Comment es-tu parvenu à rebondir ?
J’ai réussi à m’entourer des bonnes personnes, je me suis remis en question et je me suis dit qu’il fallait encore essayer d’être performant, au maximum, en 2021. En me disant que je n’allais peut-être pas passer pro mais en relativisant. Je me suis dit qu’au pire des cas, j’allais faire quelque chose d’autre après, tant pis.

Puis ta victoire sur la SportBreizh a sans doute été le tournant de ta jeune carrière !
En début de saison, j’étais bien mais Joris (Delbove) était mieux que moi alors j’ai régulièrement roulé pour lui. Puis j’ai chopé la covid. J’ai connu une période de moins bien mais heureusement, j’ai fini par la mettre au fond une fois sur la SportBreizh. Puis ça l’a fait encore une fois au Roannais. Ensuite, je n’ai plus trop eu l’occasion de m’exprimer chez les amateurs puisque j’ai été stagiaire chez Auber. Ce stage, c’est ce dont j’avais besoin. Mon intégration dans le groupe s’est très bien passée. J’ai réussi à bien aider l’équipe sur les premières courses puis sur les dernières, j’ai été moins performant car je commençais à être très fatigué. J’ai encore douté car je savais qu’il y avait pas mal de monde sur le carreau chez les pros et donc du monde sur le marché des transferts. Je n’étais pas serein du tout avant de signer. Mais c’est fait et je suis reconnaissant envers Auber.

« JE SENTAIS QUE ÇA M'ÉCHAPPAIT »

Aurais-tu arrêté le vélo cet hiver si tu n’étais pas passé pro ?
Ce n’est pas facile à dire. Je pense que j’aurais continué mais sans doute en changeant de club, pour voir autre chose. J’avais fait le tour de la question. J’aurais sûrement été dans une autre optique, en voulant être performant mais sans espérer encore pouvoir passer pro. Ça aurait fait trop.

Après avoir tant douté, peut-être apprécies-tu plus encore ce passage chez les pros, désormais ?
C’est certain ! En fait, ce qui est dur à vivre, c’était de voir certains coureurs passer alors que, dans ma tête, j’étais aussi fort qu’eux. Il y a plein d’exemples : Théo Delacroix, Alexis Renard, Anthony Jullien… Et d’autres ! Tous ces mecs-là sont de bons coureurs, qui méritent d’être chez les pros. Mais sans dénigrer qui que ce soit, bien loin de là, j’avais le sentiment de mériter, moi aussi, ma place chez les pros. J’insiste mais c’était vraiment dur à vivre. Surtout que j’avais conscience que je perdais du temps, contrairement à eux.
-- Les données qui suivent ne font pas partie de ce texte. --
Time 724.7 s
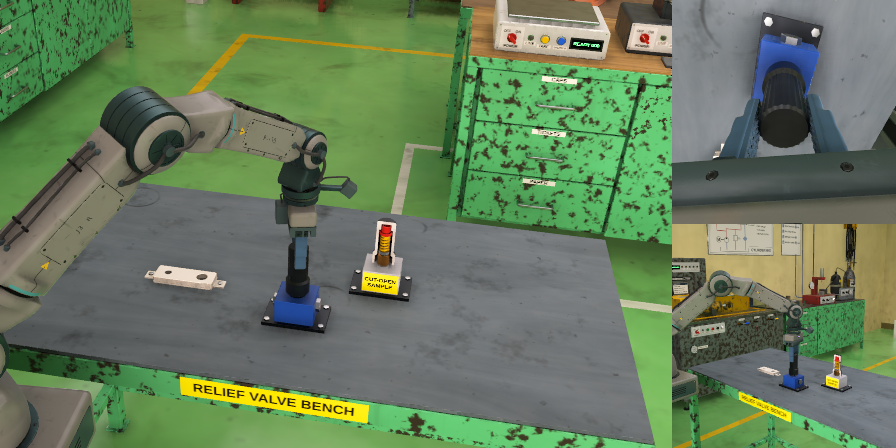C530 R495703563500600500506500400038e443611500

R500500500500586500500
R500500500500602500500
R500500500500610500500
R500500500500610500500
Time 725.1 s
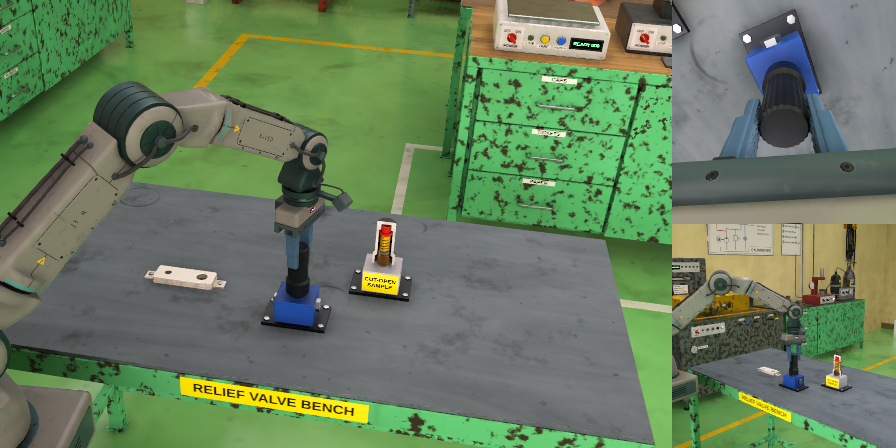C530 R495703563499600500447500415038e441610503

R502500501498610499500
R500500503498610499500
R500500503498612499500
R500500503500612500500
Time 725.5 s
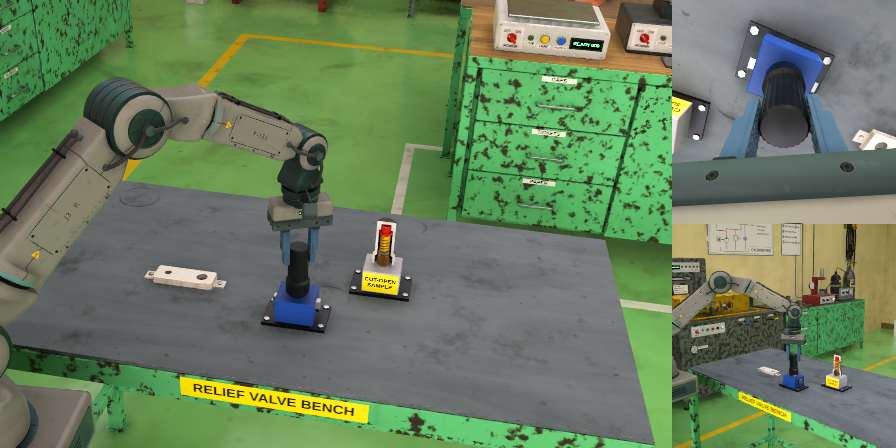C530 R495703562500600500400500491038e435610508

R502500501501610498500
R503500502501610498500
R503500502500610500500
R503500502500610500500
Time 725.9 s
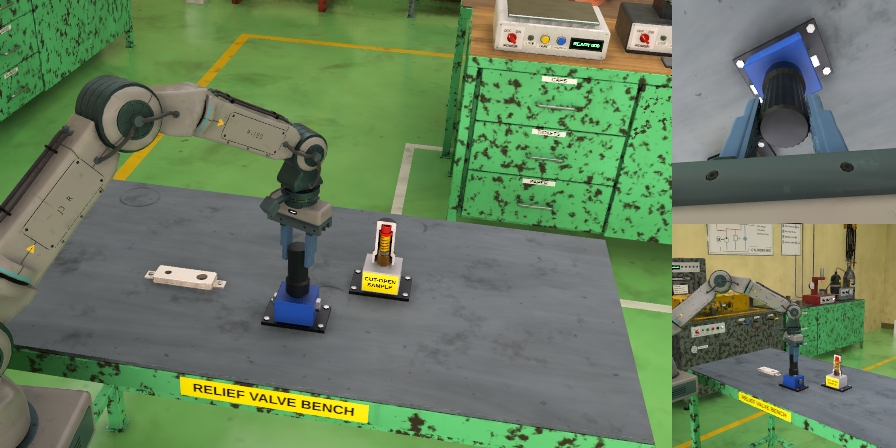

Quand je vois l’évolution d’un mec comme Alexys Brunel… Il était déjà plus fort que moi avant, quand on courait ensemble, mais maintenant, je suis à des années lumières de son niveau ! C’était hyper frustrant de voir ce fossé se creuser petit à petit. Des gars comme Mathieu Burgaudeau, comme Jason (Tesson)... Ils me disaient qu’ils espéraient me voir les rejoindre chez les pros et moi, je sentais que ça m’échappait. Et finalement, grâce à Auber, je suis là.
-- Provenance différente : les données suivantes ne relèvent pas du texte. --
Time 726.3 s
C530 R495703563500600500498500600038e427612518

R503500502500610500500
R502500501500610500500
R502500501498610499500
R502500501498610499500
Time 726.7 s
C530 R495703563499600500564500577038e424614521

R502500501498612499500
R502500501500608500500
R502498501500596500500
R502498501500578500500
Qu’attends-tu de cette saison en tant que néo-pro ?
Découvrir, apprendre, m’améliorer physiquement. J’ai hâte de commencer ! Je suis content de mon intégration dans l’équipe. Je pense avoir bien travaillé cet hiver. Ça ne veut pas dire que ça va être incroyable (sourire). Je sais très bien que ça va être très dur, mais j’ai mis les chances de mon côté.

Tu seras très vite dans le grand bain en février !
J’ai la chance de côtoyer et d’entendre pas mal de monde à ce sujet. Le mois de février, c’est un gros morceau. Tout le monde arrive déjà prêt physiquement, ce sera très dur. Les profils ne sont pas forcément ceux qui me conviennent le mieux. J’ai conscience que ce sera compliqué mais ce sera aussi l’occasion de progresser et de faire du volume, en espérant être opérationnel sur le reste de la saison. Je veux m’améliorer partout. Forcément, de par mon profil, je ne suis pas à l’aise en montagne. Et je ne suis pas du tout un sprinteur. Mes axes de travail, c’est de m’améliorer dans ces domaines, en essayant surtout de mieux passer les bosses, même si je ne gagnerai jamais en haut du Tourmalet. Mais je me dois de tenir dans les bosses pour aider mes coéquipiers dans le final des courses. Ce sera ma mission première.